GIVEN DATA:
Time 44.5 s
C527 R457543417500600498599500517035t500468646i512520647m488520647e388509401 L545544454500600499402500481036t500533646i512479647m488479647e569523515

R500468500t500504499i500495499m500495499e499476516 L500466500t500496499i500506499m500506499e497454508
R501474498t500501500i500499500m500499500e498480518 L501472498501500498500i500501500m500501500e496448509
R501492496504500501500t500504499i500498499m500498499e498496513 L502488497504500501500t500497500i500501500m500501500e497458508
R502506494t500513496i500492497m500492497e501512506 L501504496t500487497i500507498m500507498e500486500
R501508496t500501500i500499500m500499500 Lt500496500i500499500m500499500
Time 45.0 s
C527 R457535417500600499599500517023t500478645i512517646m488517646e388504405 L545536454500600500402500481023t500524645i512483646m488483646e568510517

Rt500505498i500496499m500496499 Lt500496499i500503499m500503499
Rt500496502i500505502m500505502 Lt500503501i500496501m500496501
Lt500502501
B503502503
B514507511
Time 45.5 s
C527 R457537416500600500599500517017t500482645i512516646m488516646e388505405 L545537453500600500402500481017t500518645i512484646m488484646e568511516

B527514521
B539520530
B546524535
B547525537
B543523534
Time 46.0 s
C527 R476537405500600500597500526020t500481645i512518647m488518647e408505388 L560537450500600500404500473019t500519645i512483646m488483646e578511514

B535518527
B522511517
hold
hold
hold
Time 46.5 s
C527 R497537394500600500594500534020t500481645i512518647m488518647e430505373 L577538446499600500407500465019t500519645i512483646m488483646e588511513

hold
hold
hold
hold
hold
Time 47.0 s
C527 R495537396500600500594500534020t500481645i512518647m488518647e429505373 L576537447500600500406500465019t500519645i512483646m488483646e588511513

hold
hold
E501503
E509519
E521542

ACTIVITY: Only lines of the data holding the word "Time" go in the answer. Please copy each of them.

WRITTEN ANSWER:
Time 44.5 s
Time 45.0 s
Time 45.5 s
Time 46.0 s
Time 46.5 s
Time 47.0 s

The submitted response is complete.